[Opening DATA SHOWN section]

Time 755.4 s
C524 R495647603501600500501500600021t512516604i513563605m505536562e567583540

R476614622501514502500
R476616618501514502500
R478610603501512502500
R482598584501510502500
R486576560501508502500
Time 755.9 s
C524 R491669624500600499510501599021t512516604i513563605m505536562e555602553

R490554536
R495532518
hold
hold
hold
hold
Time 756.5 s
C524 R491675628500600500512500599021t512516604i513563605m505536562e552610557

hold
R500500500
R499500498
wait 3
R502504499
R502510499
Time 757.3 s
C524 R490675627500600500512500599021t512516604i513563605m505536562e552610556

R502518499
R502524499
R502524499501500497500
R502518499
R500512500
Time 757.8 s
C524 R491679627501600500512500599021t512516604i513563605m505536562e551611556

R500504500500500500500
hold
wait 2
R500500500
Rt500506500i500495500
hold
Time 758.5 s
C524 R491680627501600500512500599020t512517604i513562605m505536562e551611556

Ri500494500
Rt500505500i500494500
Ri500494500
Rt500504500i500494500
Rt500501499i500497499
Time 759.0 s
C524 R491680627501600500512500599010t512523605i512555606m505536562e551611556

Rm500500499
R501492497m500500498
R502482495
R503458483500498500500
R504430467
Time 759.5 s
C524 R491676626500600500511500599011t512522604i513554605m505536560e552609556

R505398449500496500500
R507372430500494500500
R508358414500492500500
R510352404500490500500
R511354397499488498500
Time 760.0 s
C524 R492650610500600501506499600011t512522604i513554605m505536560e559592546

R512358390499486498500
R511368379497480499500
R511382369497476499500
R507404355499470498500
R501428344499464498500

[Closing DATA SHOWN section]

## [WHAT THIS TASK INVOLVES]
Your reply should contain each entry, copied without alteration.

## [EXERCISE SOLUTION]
Time 755.4 s
C524 R495647603501600500501500600021t512516604i513563605m505536562e567583540

R476614622501514502500
R476616618501514502500
R478610603501512502500
R482598584501510502500
R486576560501508502500
Time 755.9 s
C524 R491669624500600499510501599021t512516604i513563605m505536562e555602553

R490554536
R495532518
hold
hold
hold
hold
Time 756.5 s
C524 R491675628500600500512500599021t512516604i513563605m505536562e552610557

hold
R500500500
R499500498
wait 3
R502504499
R502510499
Time 757.3 s
C524 R490675627500600500512500599021t512516604i513563605m505536562e552610556

R502518499
R502524499
R502524499501500497500
R502518499
R500512500
Time 757.8 s
C524 R491679627501600500512500599021t512516604i513563605m505536562e551611556

R500504500500500500500
hold
wait 2
R500500500
Rt500506500i500495500
hold
Time 758.5 s
C524 R491680627501600500512500599020t512517604i513562605m505536562e551611556

Ri500494500
Rt500505500i500494500
Ri500494500
Rt500504500i500494500
Rt500501499i500497499
Time 759.0 s
C524 R491680627501600500512500599010t512523605i512555606m505536562e551611556

Rm500500499
R501492497m500500498
R502482495
R503458483500498500500
R504430467
Time 759.5 s
C524 R491676626500600500511500599011t512522604i513554605m505536560e552609556

R505398449500496500500
R507372430500494500500
R508358414500492500500
R510352404500490500500
R511354397499488498500
Time 760.0 s
C524 R492650610500600501506499600011t512522604i513554605m505536560e559592546

R512358390499486498500
R511368379497480499500
R511382369497476499500
R507404355499470498500
R501428344499464498500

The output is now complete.